О внутреннем положении
Боюсь, ты отчасти права… Живем мы очень трудно, невообразимо трудно. Твоего лагерного опыта, поверь, недостаточно, чтобы постичь, какая мука искать общий язык с дураками и нравственными уродцами. С превеликим удовольствием погнал бы их. Но куда их гнать? Ведь тогда они примкнут к нашим врагам. А нас и без того наперечет. Но всякому миролюбию, всякой заботе о сплоченном противостоянии неприятелю есть предел, за чертой которого измученное компромиссами нравственное чувство начинает судорожно биться в истерике, вопя: «Не нужно мне побед над врагом такой ценой — ценой союза с явной дрянью».
Я давно уже утратил способность сострадать тем падшим, которые не только не ужасаются собственной низости, но, напротив, будучи уличены в таковой, легко находят себе оправдание: высоко вознесясь в собственном мнении, такой на сто лет вперед разрешил и простил себе все.
И вспомни пословицу, что не страшна тюрьма стенами, а людьми.

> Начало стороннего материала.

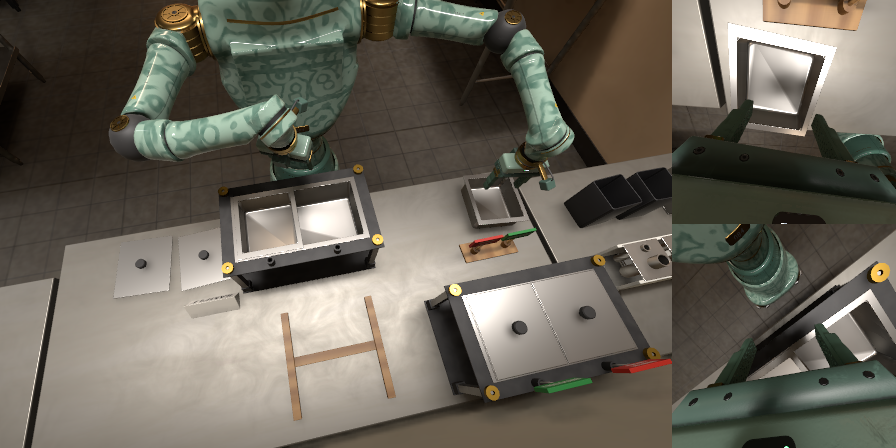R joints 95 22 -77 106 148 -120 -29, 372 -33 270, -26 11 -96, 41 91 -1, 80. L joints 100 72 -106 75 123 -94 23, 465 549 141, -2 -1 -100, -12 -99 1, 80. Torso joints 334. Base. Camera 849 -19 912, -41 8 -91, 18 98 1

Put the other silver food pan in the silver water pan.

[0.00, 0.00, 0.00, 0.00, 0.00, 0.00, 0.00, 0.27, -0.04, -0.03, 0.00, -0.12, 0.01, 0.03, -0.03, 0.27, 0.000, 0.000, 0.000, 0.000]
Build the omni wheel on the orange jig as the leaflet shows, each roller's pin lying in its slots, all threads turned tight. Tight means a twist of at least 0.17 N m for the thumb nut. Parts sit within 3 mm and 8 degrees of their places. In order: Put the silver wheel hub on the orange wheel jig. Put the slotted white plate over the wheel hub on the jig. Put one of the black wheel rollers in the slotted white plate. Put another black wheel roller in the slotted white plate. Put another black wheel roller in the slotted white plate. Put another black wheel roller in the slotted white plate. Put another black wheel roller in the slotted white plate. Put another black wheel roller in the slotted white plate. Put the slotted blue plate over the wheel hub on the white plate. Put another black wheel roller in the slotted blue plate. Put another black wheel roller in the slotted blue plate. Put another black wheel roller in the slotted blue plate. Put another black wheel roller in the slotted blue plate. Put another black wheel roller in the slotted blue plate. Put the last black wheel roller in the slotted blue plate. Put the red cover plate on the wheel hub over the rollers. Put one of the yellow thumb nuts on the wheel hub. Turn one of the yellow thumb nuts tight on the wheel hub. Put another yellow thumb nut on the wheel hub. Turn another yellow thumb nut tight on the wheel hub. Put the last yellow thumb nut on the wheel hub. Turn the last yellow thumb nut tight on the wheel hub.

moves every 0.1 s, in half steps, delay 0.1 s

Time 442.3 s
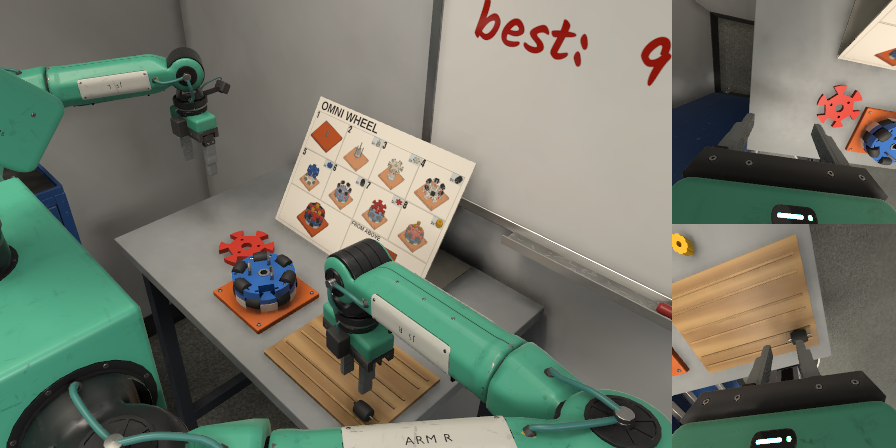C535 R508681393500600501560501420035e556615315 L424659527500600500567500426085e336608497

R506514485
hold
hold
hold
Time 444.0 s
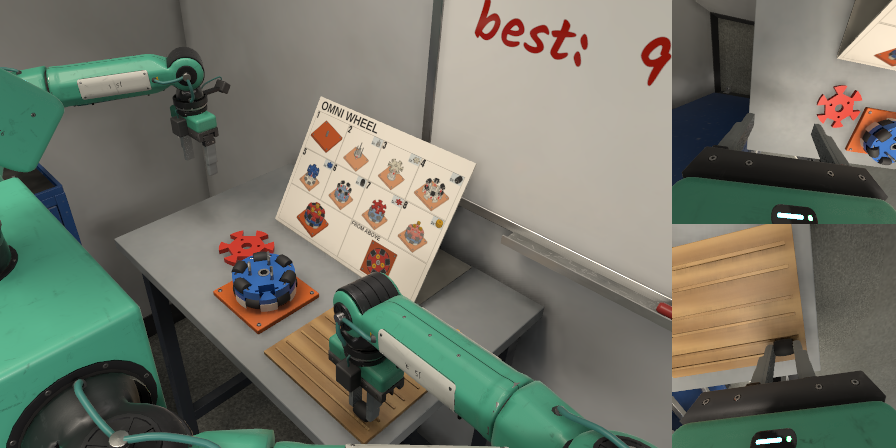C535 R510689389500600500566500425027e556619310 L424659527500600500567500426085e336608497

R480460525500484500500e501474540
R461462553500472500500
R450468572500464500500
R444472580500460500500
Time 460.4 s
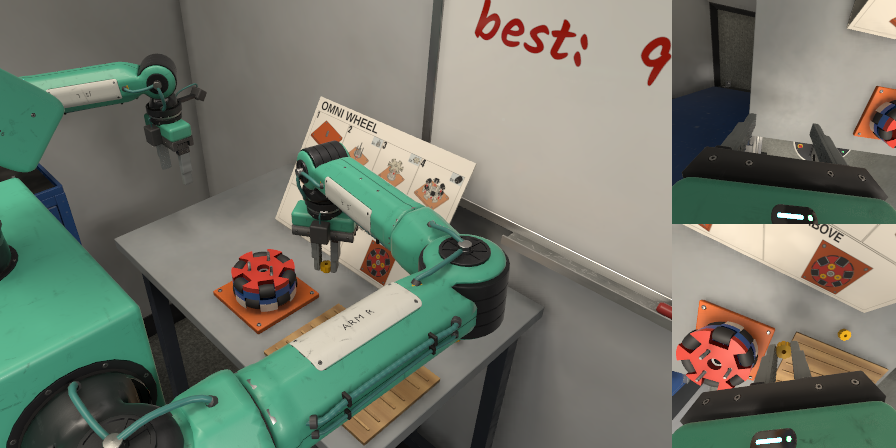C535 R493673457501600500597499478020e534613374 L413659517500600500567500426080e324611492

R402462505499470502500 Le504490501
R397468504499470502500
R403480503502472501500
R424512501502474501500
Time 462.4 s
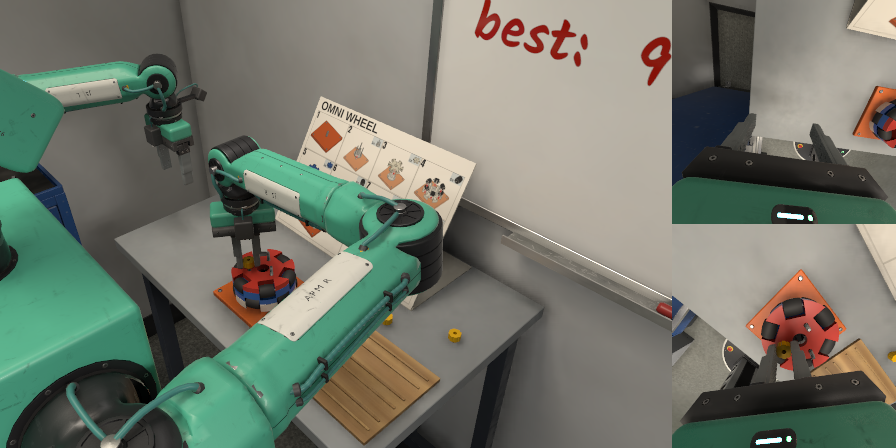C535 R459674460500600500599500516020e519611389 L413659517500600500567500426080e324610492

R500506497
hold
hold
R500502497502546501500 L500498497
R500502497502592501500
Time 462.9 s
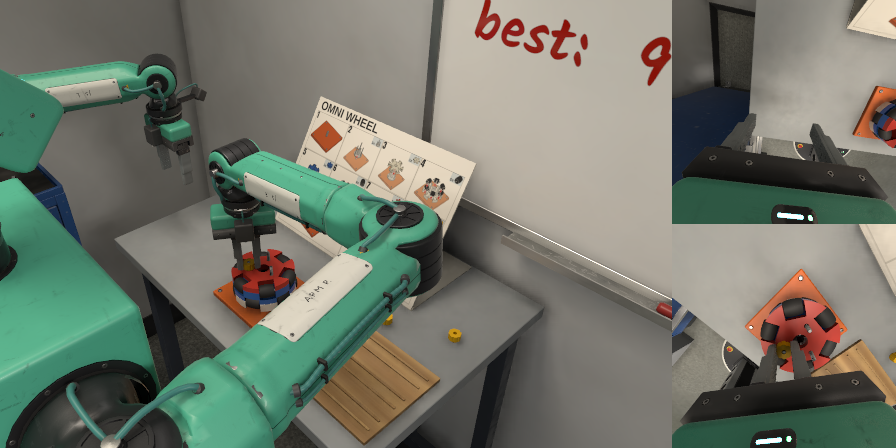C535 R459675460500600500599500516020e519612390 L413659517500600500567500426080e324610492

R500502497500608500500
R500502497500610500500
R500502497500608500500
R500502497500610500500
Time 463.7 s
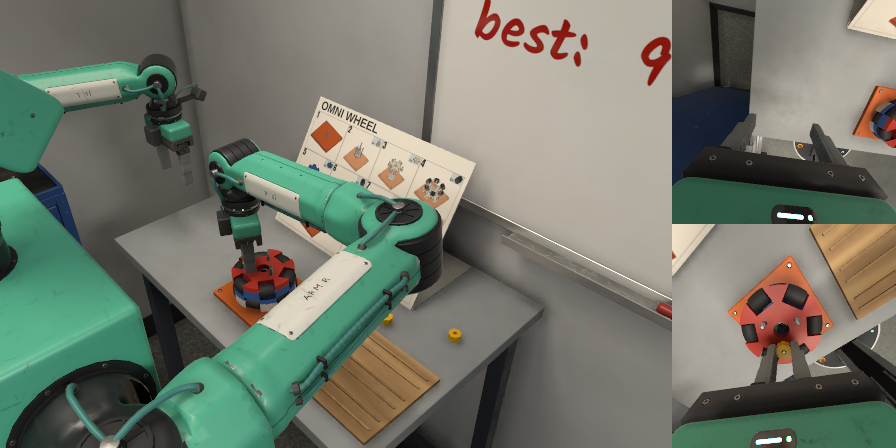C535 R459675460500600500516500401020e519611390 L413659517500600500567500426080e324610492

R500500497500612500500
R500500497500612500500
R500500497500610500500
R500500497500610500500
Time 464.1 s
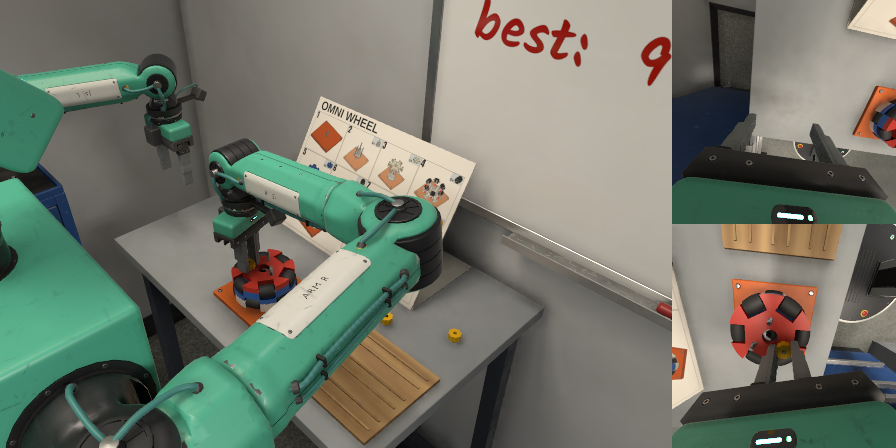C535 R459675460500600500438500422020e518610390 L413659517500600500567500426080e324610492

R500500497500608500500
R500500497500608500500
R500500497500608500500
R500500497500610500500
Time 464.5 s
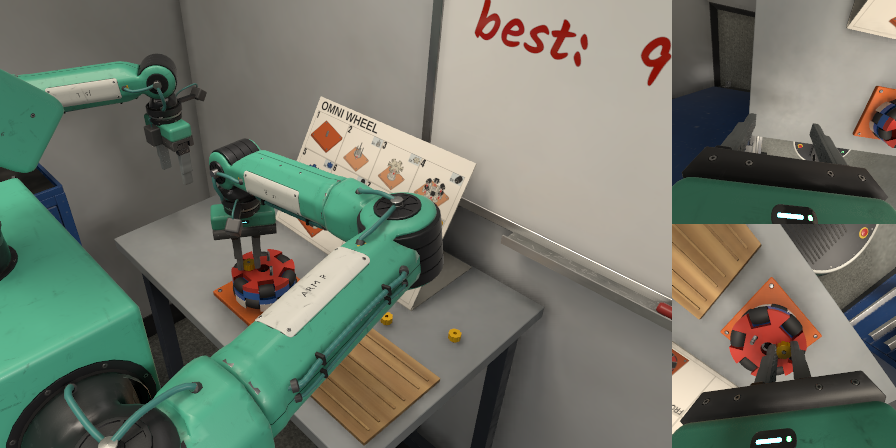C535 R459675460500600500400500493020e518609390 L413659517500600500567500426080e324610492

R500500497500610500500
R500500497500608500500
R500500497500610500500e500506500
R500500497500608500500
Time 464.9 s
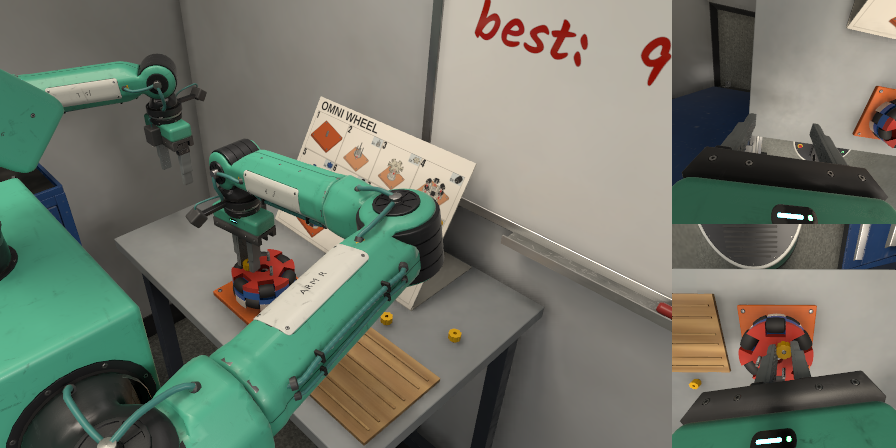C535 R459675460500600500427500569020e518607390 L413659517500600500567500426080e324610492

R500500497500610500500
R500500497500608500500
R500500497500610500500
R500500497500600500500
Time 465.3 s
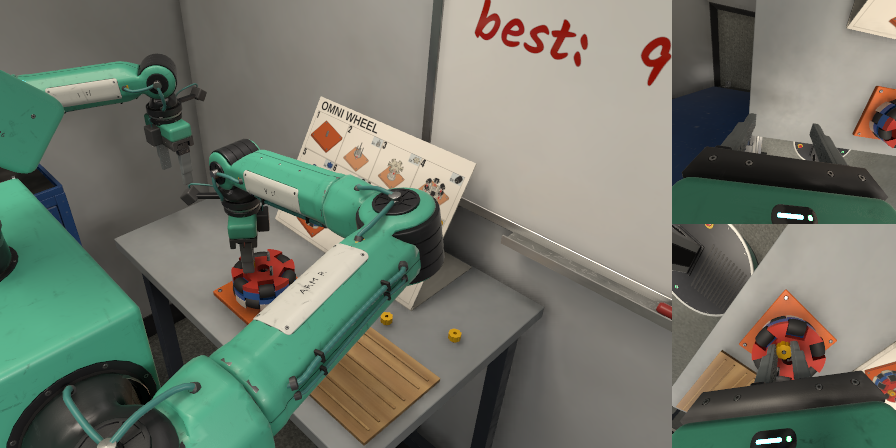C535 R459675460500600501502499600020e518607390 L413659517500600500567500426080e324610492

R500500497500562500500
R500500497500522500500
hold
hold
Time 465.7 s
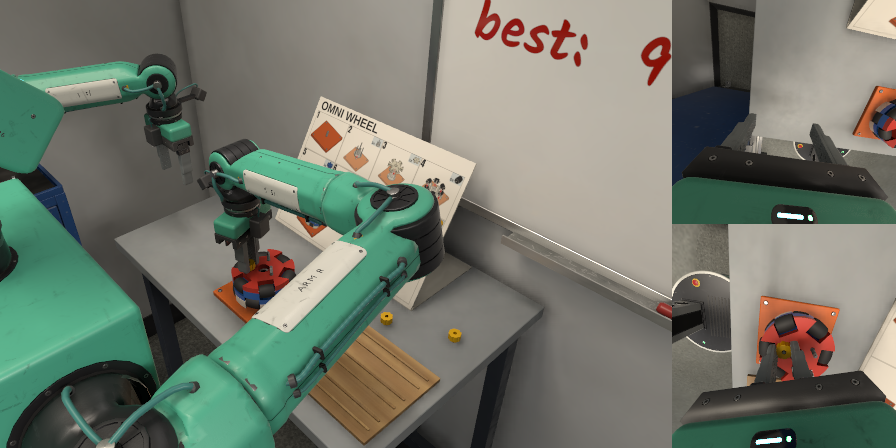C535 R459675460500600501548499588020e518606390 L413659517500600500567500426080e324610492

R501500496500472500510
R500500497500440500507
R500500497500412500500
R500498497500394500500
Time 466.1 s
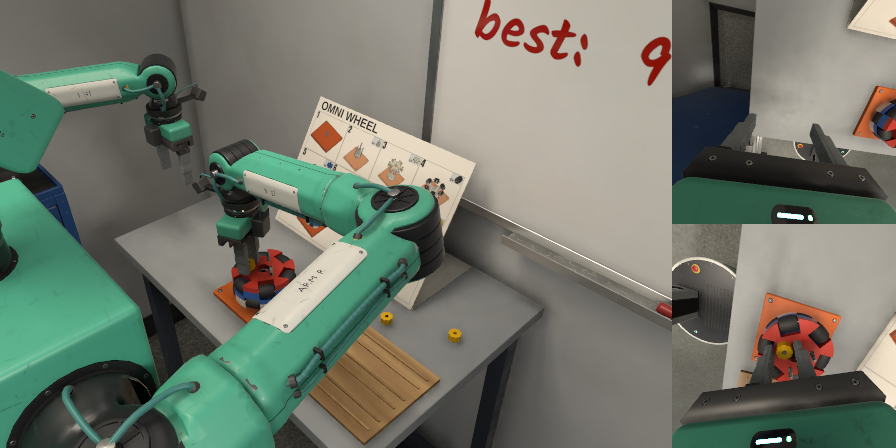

Кроме того, я отсылаю тебя к излюбленным мною «Запискам из Мертвого дома», где Достоевский говорит о русских дворянах в каторжном остроге, что «лучшие из них были какие-то болезненные, исключительные и нетерпимые в высшей степени», а о поляках сообщает: «…все они были больные нравственно, желчные, раздражительные, недоверчивые».
И еще: не поражало ли тебя, что на одного толкового бунтаря приходится минимум десяток бестолочей? Тут я не имею в виду поразительный феномен растерянности, паралича воли и откровенного страха, которыми одержим даже вчерашний фронтовой герой, ныне замахнувшийся на икону государства: подняться на государство — ведь это значит посягнуть на святыню, уж ниспровергнутую разумом, но перед коей подкорка дрожит священным трепетом, ужасаясь святотатству. Наиболее тому яркие примеры дает история декабристов: их сомнамбулическая суета и стояние на Сенатской площади, их фантастическая бестолковость на Украине, их покаянные стенания на допросах… лишь тот, кому лично ведомо ледяное пожатие благословляющей длани божества по имени тираноборство, не удивится бестолковости декабристов, не осудит допросной дрожи их колен, захлестнутый волной болезненно-стыдливого понимания, сопереживания и родственного сочувствия.